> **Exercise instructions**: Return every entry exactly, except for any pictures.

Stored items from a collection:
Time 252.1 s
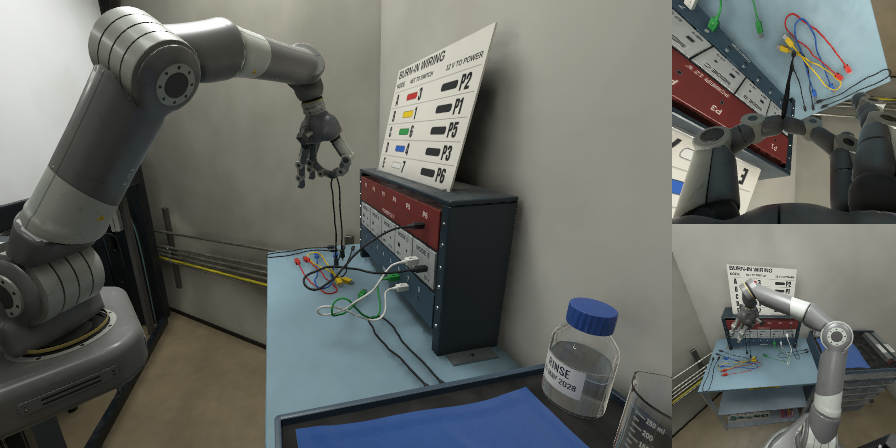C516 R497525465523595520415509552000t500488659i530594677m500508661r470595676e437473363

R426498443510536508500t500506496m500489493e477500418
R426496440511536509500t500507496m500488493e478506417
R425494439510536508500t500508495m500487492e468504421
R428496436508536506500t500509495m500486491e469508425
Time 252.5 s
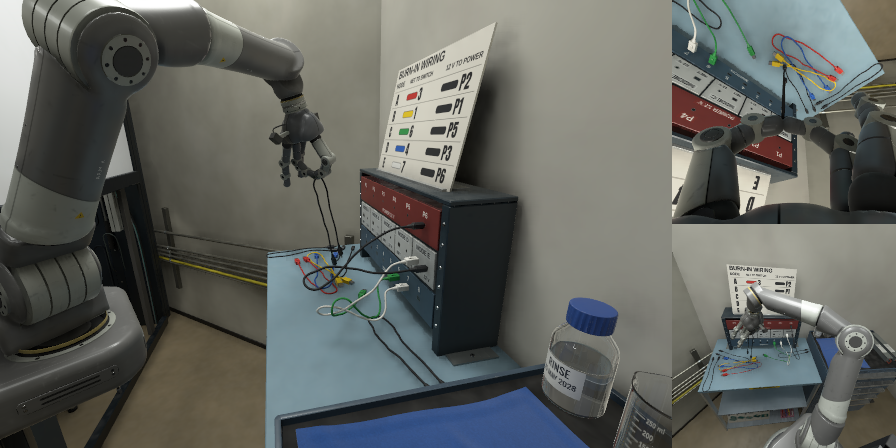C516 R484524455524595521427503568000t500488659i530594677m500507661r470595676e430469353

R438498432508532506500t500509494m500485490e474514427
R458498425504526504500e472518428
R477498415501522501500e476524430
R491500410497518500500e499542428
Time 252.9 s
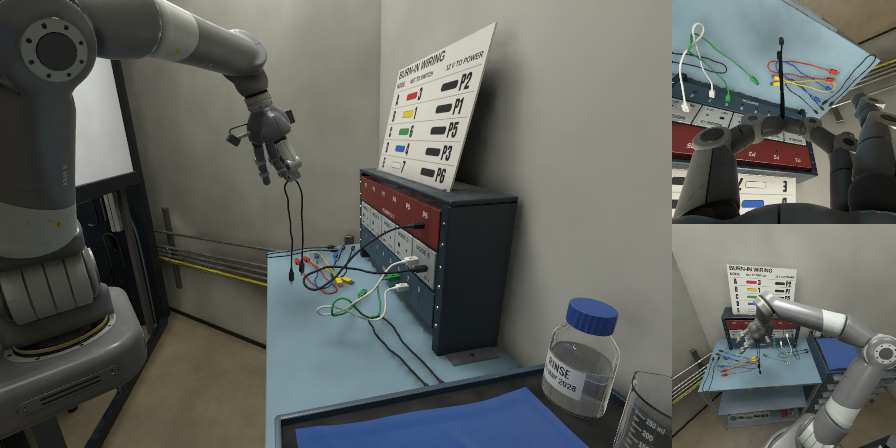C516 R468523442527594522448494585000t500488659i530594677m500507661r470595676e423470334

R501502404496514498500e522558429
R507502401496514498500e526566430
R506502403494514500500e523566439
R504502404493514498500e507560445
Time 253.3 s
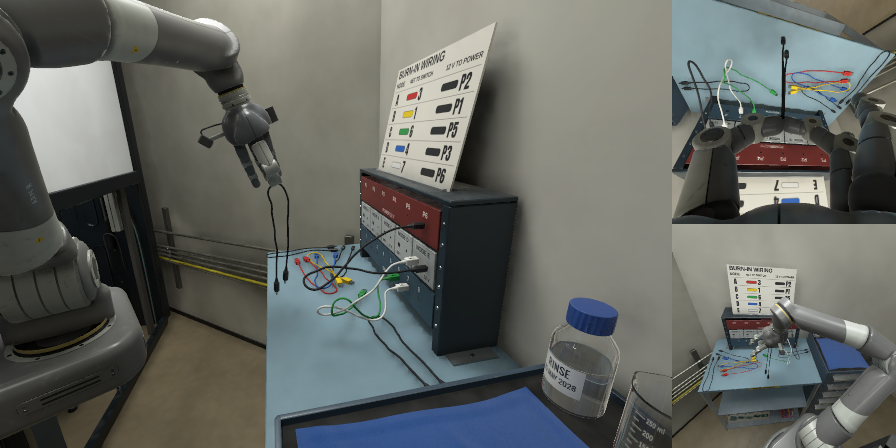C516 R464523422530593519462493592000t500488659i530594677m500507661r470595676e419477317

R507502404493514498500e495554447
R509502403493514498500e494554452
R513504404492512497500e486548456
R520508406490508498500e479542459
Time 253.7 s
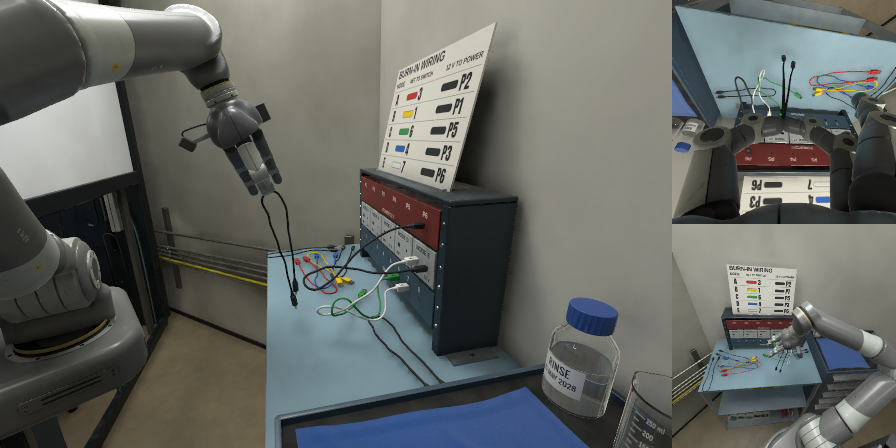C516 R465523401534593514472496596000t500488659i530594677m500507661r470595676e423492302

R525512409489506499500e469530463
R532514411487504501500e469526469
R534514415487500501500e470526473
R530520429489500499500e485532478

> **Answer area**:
Time 252.1 s
C516 R497525465523595520415509552000t500488659i530594677m500508661r470595676e437473363

R426498443510536508500t500506496m500489493e477500418
R426496440511536509500t500507496m500488493e478506417
R425494439510536508500t500508495m500487492e468504421
R428496436508536506500t500509495m500486491e469508425
Time 252.5 s
C516 R484524455524595521427503568000t500488659i530594677m500507661r470595676e430469353

R438498432508532506500t500509494m500485490e474514427
R458498425504526504500e472518428
R477498415501522501500e476524430
R491500410497518500500e499542428
Time 252.9 s
C516 R468523442527594522448494585000t500488659i530594677m500507661r470595676e423470334

R501502404496514498500e522558429
R507502401496514498500e526566430
R506502403494514500500e523566439
R504502404493514498500e507560445
Time 253.3 s
C516 R464523422530593519462493592000t500488659i530594677m500507661r470595676e419477317

R507502404493514498500e495554447
R509502403493514498500e494554452
R513504404492512497500e486548456
R520508406490508498500e479542459
Time 253.7 s
C516 R465523401534593514472496596000t500488659i530594677m500507661r470595676e423492302

R525512409489506499500e469530463
R532514411487504501500e469526469
R534514415487500501500e470526473
R530520429489500499500e485532478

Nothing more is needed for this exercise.